Triggers a mandatory rolling app deployment unless the `--no-restart` daemon flag applies natively to the process. Critical for updating expired API auth tokens. Inject Environment Variables into a running Dokku Application

10

unset_config

Immediately triggers the executing Docker cluster to orchestrate a rapid replacement cycle to strip out the revoked value. Removes stale credentials safely. Remove sensitive Environment Variables disrupting App config

Example Prompts for Dokku in LangChain

Ready-to-use prompts you can give your LangChain agent to start working with Dokku immediately.

01

"List all apps on my Dokku host"

02

"Scale the 'web' process of app 'api-server' to 3 replicas"

03

"Get the last 50 lines of logs for 'frontend-web'"

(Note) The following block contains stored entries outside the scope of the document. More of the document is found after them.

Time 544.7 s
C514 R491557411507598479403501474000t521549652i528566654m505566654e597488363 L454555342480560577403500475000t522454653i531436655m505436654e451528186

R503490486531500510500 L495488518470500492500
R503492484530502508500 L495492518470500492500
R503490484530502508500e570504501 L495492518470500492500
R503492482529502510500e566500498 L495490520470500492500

Troubleshooting Dokku MCP Server with LangChain

Common issues when connecting Dokku to LangChain through the Vinkius, and how to resolve them.

01

MultiServerMCPClient not found

Install: pip install langchain-mcp-adapters

Dokku + LangChain FAQ

Common questions about integrating Dokku MCP Server with LangChain.

01

How does LangChain connect to MCP servers?

Use langchain-mcp-adapters to create an MCP client. LangChain discovers all tools and wraps them as native LangChain tools compatible with any agent type.
02

Which LangChain agent types work with MCP?

All agent types including ReAct, OpenAI Functions, and custom agents work with MCP tools. The tools appear as standard LangChain tools after the adapter wraps them.
03

Can I trace MCP tool calls in LangSmith?

Yes. All MCP tool invocations appear as traced steps in LangSmith, showing input parameters, response payloads, latency, and token usage.

Connect Dokku to LangChain

Get your token, paste the configuration, and start using 10 tools in under 2 minutes. No API key management needed.